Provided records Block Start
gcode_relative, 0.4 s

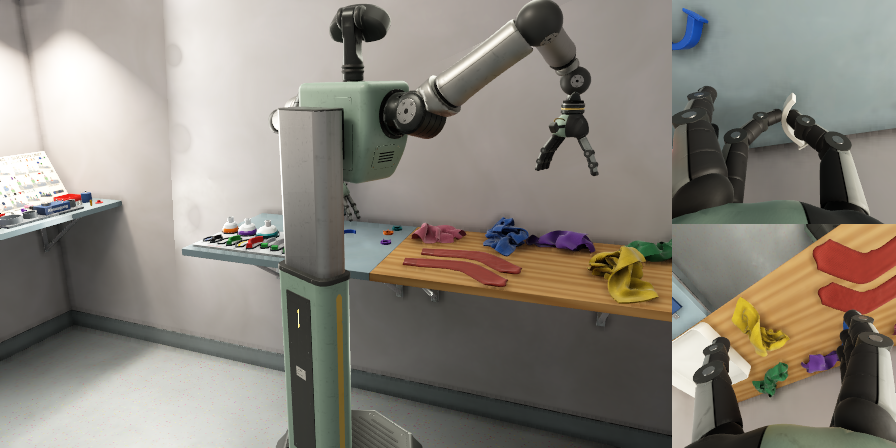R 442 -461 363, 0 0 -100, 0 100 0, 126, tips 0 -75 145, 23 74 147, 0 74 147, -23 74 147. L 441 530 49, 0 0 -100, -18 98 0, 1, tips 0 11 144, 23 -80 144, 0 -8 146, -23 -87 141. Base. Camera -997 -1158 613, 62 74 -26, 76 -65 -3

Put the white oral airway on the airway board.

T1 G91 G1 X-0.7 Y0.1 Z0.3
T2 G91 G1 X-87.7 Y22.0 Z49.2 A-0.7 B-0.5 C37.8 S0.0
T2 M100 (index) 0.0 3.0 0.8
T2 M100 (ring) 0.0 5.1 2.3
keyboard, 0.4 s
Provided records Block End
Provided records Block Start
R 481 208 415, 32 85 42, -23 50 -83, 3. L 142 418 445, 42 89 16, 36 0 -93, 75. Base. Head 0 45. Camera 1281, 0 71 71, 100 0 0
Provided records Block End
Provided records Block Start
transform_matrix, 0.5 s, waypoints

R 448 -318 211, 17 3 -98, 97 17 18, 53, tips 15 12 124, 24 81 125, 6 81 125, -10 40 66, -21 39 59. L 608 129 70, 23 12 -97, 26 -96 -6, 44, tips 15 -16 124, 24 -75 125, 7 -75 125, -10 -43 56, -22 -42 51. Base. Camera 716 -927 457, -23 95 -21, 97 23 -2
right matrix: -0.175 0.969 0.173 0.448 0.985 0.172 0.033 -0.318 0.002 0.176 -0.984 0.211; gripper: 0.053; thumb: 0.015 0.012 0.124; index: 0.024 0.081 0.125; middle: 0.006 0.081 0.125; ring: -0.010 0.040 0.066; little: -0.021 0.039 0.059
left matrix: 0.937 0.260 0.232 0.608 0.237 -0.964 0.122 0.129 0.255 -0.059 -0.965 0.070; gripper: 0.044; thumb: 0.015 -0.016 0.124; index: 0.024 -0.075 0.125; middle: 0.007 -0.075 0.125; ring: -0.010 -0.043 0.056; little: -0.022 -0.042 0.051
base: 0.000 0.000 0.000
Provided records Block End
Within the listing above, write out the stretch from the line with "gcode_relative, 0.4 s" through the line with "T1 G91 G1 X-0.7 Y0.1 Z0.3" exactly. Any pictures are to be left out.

gcode_relative, 0.4 s

R 442 -461 363, 0 0 -100, 0 100 0, 126, tips 0 -75 145, 23 74 147, 0 74 147, -23 74 147. L 441 530 49, 0 0 -100, -18 98 0, 1, tips 0 11 144, 23 -80 144, 0 -8 146, -23 -87 141. Base. Camera -997 -1158 613, 62 74 -26, 76 -65 -3

Put the white oral airway on the airway board.

T1 G91 G1 X-0.7 Y0.1 Z0.3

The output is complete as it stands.